2. The device as claimed in claim 1, wherein the arrangement of the
LVDT (9) and the bracket (7) can be adjusted by means of nuts (11) and long
bolt (10).
3. The device as claimed in claim 1, wherein the arrangement of the LVDT
sub assemblies (3-X, 3-Y, 3-Z) ensures that the direction of the LVDT (9) is
normal to the measuring surface and a firm contact is established between the
LVDT Plunger (13) and the measuring flat face.
4. The device as claimed in claim 1, comprising a top tube clamp (4) and a
bottom tube clamp (5) which are clamped on the boiler tube by bolts.
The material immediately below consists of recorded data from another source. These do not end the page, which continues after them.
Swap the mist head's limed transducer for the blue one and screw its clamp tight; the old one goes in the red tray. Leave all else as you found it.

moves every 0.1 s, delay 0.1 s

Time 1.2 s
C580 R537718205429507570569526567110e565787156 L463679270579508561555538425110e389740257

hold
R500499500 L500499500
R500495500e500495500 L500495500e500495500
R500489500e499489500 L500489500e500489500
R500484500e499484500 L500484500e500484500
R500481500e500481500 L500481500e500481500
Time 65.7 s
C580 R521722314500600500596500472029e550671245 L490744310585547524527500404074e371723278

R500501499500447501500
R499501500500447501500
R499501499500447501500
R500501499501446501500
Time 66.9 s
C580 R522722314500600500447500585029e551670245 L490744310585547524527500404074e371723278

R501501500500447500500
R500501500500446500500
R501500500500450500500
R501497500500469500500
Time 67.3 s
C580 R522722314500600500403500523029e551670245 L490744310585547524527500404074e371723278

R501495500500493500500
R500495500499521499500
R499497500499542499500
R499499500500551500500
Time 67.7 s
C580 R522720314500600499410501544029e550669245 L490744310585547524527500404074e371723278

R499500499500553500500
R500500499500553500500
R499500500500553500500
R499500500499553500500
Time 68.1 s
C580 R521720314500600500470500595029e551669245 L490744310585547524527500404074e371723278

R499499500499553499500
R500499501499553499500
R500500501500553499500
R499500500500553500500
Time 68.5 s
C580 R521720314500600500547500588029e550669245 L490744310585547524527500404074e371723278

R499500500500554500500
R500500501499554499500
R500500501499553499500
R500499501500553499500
5. The device as claimed in claim 4, wherein the top tube clamp (4) contains
right angle flat surfaces (15 and 16) which are in contact with the LVDT Plunger
(13) of LVDT sub-assemblies (3-Y and 3-X) respectively in the normal directions
enabling measurement of displacement of the boiler tube in +/-ve Y and X
directions respectively.

6. The device as claimed in claim 4, wherein the bottom tube clamp contains
a flat surface(14) which is in contact with the LVDT Plunger (13) of LVDT sub-
assembly (3-Z) in the normal direction enabling measurement of displacement of
the boiler tube in +/-ve Z direction.